Commercially speaking, an improvement can make a big difference in the utility of a product and its appeal to consumers. You may wish to patent your improved product if it makes your product stand out from the rest.
Costs in acquiring Improvement Patents
While the process of obtaining an improvement patent is more complicated than filing a basic patent, patents on improvements, are generally cheaper to file. The cost of a patent application varies greatly from one individual or organization to another. However, if the invention is more complicated, it will tend to have higher filing fees. This will in turn make the process of obtaining a patent on improvements cheaper.
When you want to patent an improvement, you must add the item to the patent. The improvement is more likely to be profitable if it is an improvement of an existing item.

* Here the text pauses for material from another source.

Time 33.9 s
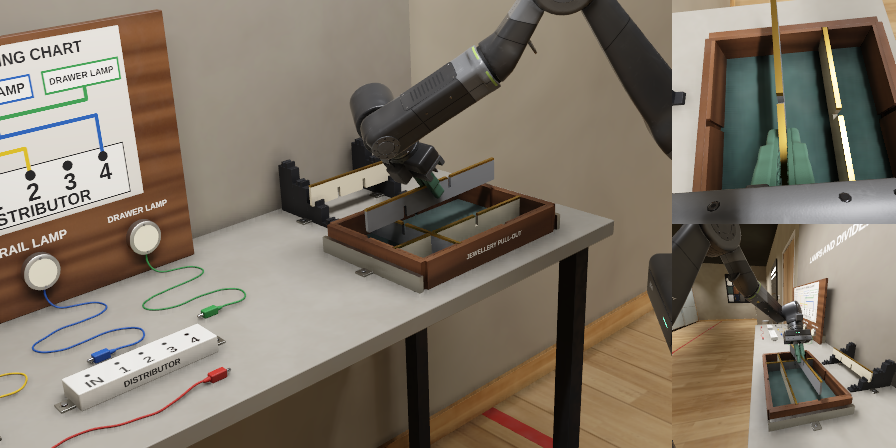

Depending on the use for the invention, an improvement patent could include a new version of the product or a different method of using the same item. It must also be unique and improve on the original item. However, it is possible that another company will infringe upon your patent.
However, obtaining an improvement patent requires a rigorous and detailed process. Furthermore, you must demonstrate that your improvement is nonobvious in light of existing prior art.
1. Is the Improvement Original?
A patent is a legal document that grants inventors exclusive ownership of their inventions. This enables them to monetize their ideas and inspires other inventors to pursue similar paths.
To secure a patent, an invention must be unique and non-obvious. Unfortunately, this can prove challenging for some individuals.
To determine if your improvement is unique, conduct a two-part patent search. The first part checks previous patents to see if your idea has already been covered, while the second examines related patents.
One way to guarantee that your invention is unique is to evaluate it within a particular industry. If the improvement represents an essential step that has not yet been done, then it could be worthy of patent protection.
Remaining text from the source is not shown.